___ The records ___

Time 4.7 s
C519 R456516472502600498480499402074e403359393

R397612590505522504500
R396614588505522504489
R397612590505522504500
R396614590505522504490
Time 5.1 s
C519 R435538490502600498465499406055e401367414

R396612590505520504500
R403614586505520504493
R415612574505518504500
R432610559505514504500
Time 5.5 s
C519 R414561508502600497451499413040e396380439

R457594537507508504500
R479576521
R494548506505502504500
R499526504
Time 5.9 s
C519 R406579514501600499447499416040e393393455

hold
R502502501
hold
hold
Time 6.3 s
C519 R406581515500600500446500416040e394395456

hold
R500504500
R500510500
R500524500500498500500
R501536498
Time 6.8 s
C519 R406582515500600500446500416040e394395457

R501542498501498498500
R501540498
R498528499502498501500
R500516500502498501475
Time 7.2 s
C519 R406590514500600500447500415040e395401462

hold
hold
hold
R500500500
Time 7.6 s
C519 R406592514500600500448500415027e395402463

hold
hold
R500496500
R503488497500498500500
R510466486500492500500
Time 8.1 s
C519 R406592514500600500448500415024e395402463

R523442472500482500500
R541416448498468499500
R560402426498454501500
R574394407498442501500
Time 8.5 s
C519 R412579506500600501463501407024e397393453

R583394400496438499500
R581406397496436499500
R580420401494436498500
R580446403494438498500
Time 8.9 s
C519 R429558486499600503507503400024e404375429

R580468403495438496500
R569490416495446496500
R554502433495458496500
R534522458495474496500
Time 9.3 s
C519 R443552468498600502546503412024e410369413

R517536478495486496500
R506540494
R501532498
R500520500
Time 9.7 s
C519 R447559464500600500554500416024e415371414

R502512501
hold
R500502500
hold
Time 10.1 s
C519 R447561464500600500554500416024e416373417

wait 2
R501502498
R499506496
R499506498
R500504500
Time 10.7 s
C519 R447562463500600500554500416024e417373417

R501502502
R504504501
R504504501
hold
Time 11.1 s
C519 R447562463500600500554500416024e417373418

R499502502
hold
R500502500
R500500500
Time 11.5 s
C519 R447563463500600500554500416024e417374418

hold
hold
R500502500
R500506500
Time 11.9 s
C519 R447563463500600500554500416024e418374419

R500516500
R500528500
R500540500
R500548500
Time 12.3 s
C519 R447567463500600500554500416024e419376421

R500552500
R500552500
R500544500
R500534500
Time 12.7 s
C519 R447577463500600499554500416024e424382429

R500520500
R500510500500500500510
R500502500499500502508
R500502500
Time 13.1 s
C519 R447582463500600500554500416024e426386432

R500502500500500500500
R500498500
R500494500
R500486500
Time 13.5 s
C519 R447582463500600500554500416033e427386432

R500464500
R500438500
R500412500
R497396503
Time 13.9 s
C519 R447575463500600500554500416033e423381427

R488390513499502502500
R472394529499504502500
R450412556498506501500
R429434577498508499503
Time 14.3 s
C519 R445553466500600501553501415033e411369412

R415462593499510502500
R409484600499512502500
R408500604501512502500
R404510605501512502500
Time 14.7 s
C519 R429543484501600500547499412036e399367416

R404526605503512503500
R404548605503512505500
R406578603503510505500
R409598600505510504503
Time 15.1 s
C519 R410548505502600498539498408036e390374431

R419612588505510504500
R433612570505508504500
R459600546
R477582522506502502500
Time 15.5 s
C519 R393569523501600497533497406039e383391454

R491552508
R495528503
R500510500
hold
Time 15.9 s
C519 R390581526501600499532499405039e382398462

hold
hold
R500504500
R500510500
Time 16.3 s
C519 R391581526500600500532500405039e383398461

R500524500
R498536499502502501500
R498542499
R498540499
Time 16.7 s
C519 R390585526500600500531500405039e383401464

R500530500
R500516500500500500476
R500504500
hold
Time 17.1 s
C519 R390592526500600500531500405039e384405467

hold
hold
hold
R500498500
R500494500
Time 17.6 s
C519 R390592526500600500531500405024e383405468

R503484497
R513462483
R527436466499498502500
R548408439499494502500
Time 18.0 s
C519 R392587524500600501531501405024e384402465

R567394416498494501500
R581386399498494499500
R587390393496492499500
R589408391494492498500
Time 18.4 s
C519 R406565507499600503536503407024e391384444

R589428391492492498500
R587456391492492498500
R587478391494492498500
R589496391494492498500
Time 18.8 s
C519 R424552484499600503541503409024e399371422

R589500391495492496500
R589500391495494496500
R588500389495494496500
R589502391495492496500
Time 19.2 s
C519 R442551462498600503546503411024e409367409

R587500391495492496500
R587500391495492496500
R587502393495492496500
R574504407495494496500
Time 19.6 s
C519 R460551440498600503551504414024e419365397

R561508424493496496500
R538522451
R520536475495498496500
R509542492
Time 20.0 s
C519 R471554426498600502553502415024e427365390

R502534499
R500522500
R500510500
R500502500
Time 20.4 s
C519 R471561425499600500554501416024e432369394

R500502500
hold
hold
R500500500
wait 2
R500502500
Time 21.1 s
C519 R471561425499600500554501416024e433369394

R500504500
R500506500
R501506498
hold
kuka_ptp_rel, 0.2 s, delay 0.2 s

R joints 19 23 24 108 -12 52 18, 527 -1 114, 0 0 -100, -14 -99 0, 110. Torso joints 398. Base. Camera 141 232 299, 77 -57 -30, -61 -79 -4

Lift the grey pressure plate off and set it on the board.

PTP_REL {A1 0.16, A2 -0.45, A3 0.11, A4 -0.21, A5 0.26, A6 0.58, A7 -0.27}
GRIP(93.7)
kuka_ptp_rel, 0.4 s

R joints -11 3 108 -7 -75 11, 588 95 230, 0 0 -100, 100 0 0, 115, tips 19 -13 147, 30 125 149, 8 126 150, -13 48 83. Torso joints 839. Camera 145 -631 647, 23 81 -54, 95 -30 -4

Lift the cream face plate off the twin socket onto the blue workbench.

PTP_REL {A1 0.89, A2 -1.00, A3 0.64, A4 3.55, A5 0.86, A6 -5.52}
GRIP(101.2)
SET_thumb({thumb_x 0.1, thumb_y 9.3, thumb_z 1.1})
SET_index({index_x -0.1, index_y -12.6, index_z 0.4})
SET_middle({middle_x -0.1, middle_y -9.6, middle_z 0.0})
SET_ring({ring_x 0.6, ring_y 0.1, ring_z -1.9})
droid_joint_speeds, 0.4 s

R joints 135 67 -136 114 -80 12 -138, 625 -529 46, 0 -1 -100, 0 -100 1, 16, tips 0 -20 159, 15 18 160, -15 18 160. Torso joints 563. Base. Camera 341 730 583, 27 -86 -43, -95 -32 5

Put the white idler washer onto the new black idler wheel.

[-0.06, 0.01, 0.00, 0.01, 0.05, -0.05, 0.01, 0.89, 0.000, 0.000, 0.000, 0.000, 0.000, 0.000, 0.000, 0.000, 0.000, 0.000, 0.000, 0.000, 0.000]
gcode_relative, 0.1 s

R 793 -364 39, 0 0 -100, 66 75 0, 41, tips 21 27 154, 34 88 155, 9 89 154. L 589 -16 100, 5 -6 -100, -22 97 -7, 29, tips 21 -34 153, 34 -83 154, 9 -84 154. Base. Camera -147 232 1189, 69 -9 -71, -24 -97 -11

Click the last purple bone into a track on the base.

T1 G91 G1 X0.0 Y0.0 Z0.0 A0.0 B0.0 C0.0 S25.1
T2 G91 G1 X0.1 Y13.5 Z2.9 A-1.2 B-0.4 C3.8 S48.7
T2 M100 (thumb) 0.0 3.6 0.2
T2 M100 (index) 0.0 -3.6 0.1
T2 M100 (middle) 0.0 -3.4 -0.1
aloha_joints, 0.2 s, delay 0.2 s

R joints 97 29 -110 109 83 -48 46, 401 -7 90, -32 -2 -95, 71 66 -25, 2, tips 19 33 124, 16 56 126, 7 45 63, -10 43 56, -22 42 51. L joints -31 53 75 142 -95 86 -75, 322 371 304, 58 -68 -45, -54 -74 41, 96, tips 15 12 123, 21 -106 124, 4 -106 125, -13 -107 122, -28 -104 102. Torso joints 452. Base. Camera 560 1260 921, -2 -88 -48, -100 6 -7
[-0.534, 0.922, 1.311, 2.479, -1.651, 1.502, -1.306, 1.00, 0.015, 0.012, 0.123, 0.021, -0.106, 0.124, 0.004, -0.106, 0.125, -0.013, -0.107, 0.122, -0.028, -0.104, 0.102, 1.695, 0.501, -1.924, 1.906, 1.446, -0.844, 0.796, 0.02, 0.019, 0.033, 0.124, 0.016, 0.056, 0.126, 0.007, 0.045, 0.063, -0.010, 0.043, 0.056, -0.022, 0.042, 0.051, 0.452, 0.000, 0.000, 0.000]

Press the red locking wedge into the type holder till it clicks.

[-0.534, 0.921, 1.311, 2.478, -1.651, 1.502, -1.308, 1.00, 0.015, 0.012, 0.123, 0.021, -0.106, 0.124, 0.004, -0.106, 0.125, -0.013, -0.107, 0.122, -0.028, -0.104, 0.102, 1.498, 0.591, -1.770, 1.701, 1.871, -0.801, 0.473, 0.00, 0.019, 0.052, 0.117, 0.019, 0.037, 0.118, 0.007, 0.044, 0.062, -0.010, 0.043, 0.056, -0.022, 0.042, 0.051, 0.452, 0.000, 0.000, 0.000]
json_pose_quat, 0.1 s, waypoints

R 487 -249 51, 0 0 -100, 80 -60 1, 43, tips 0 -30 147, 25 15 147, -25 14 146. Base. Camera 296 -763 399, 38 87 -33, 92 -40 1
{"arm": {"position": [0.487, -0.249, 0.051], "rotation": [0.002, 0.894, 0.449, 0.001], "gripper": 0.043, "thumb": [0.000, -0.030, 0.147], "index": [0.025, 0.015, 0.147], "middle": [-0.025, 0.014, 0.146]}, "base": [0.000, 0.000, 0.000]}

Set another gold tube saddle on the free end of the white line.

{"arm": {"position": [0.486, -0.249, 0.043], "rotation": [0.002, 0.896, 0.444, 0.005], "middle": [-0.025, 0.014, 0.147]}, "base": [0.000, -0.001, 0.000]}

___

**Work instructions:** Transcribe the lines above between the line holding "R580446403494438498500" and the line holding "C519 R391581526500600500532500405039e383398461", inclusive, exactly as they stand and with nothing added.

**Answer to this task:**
R580446403494438498500
Time 8.9 s
C519 R429558486499600503507503400024e404375429

R580468403495438496500
R569490416495446496500
R554502433495458496500
R534522458495474496500
Time 9.3 s
C519 R443552468498600502546503412024e410369413

R517536478495486496500
R506540494
R501532498
R500520500
Time 9.7 s
C519 R447559464500600500554500416024e415371414

R502512501
hold
R500502500
hold
Time 10.1 s
C519 R447561464500600500554500416024e416373417

wait 2
R501502498
R499506496
R499506498
R500504500
Time 10.7 s
C519 R447562463500600500554500416024e417373417

R501502502
R504504501
R504504501
hold
Time 11.1 s
C519 R447562463500600500554500416024e417373418

R499502502
hold
R500502500
R500500500
Time 11.5 s
C519 R447563463500600500554500416024e417374418

hold
hold
R500502500
R500506500
Time 11.9 s
C519 R447563463500600500554500416024e418374419

R500516500
R500528500
R500540500
R500548500
Time 12.3 s
C519 R447567463500600500554500416024e419376421

R500552500
R500552500
R500544500
R500534500
Time 12.7 s
C519 R447577463500600499554500416024e424382429

R500520500
R500510500500500500510
R500502500499500502508
R500502500
Time 13.1 s
C519 R447582463500600500554500416024e426386432

R500502500500500500500
R500498500
R500494500
R500486500
Time 13.5 s
C519 R447582463500600500554500416033e427386432

R500464500
R500438500
R500412500
R497396503
Time 13.9 s
C519 R447575463500600500554500416033e423381427

R488390513499502502500
R472394529499504502500
R450412556498506501500
R429434577498508499503
Time 14.3 s
C519 R445553466500600501553501415033e411369412

R415462593499510502500
R409484600499512502500
R408500604501512502500
R404510605501512502500
Time 14.7 s
C519 R429543484501600500547499412036e399367416

R404526605503512503500
R404548605503512505500
R406578603503510505500
R409598600505510504503
Time 15.1 s
C519 R410548505502600498539498408036e390374431

R419612588505510504500
R433612570505508504500
R459600546
R477582522506502502500
Time 15.5 s
C519 R393569523501600497533497406039e383391454

R491552508
R495528503
R500510500
hold
Time 15.9 s
C519 R390581526501600499532499405039e382398462

hold
hold
R500504500
R500510500
Time 16.3 s
C519 R391581526500600500532500405039e383398461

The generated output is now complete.